LG pulls out of the smartphone market

LG confirmed yesterday that it will exit the smartphone market. The company’s statement stated that this decision will allow the company to focus on growth areas such as electric vehicle components, connected devices, smart homes, robotics, artificial intelligence and business-to-business solutions, as well as resources such as platforms. and services.

Phones currently on the market remain on sale. LG says it will continue to support its products “for a period of time, which varies by region.” The company said nothing about possible layoffs, except that “details of employment will be determined at the local level.” LG said it expects the smartphone unit to close at the end of July this year.

LG’s move has been talked about for several months after the smartphone division has suffered massive losses in the past five years. Once seen as a competitor to South Korean manufacturer Samsung, LG’s recently launched high-tech smartphones have struggled to compete, while the company has had to compete with Chinese rivals releasing more affordable mobile phones. However, LG had previously said it hoped to make its smartphone division profitable by 2021.

The latest news means that LG’s screen that can be rolled up for a long time is unlikely to come to light.

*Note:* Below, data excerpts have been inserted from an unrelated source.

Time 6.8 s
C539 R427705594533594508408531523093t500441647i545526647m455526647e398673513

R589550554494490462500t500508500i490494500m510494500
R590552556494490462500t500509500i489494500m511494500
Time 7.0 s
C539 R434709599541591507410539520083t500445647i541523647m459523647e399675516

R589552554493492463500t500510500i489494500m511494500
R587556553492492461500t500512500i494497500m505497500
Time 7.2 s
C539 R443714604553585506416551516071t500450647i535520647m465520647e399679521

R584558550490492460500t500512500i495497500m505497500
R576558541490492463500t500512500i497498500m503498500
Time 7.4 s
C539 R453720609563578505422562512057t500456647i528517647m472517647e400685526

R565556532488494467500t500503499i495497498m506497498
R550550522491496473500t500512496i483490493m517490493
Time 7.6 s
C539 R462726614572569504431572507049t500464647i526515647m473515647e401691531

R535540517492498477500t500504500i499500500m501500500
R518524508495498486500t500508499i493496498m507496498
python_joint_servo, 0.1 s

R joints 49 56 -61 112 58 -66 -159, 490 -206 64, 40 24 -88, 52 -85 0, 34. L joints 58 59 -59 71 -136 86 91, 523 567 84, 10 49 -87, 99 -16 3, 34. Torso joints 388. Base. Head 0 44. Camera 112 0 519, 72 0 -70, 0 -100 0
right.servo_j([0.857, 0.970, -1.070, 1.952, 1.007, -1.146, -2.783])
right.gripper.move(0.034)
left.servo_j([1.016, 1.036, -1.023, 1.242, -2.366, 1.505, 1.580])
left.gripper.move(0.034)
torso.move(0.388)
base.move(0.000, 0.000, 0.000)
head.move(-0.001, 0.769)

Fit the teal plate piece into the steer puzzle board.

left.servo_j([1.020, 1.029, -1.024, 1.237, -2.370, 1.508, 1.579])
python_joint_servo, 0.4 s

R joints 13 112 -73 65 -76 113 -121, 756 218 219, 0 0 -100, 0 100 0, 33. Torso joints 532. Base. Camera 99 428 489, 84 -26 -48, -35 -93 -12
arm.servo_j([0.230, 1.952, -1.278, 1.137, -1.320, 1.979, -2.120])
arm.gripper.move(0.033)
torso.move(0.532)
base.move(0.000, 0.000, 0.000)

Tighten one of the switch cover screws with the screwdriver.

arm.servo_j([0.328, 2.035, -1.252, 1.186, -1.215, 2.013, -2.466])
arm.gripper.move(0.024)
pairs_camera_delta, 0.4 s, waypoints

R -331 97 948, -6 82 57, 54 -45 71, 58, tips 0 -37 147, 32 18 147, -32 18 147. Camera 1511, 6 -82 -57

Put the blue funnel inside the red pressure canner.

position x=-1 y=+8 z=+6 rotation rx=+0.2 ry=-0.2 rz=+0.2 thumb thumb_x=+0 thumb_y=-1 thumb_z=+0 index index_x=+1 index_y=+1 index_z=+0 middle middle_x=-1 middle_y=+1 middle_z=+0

When the company last demonstrated this device at this year’s virtual CES show, we realized the device was real and would be released later this year.

Reports and analysis have been circulating that LG is considering giving up smartphones, at least since the beginning of this year. A company spokesperson described an earlier report on the company’s possible exit from the smartphone business as “ utterly false and unfair, ” but later confirmed to The Korea Herald that the company needed to make a logical decision about the division. The official said at the time that possible measures could include “the sale, withdrawal and downsizing of the smartphone business.”

In March, reports surfaced that the company was looking for a buyer for the smartphone business, but talks had stalled and could close the division instead. South Korean broadcaster DongA has suggested that the company has halted development of its expected rollable screen phones and shelved its planned smartphones for the first half of this year.

LG tried interesting ideas for the smartphone market
As LG has lost its share of its competitors, it has launched a line of eye-catching devices with unconventional shapes. They had the LG Wing, whose main screen turned to show a smaller secondary screen underneath, or their recently released dual screen devices. In addition, the idea of ​​a modular smartphone with the LG G5 was evaluated years ago, but this trial was discontinued a year later.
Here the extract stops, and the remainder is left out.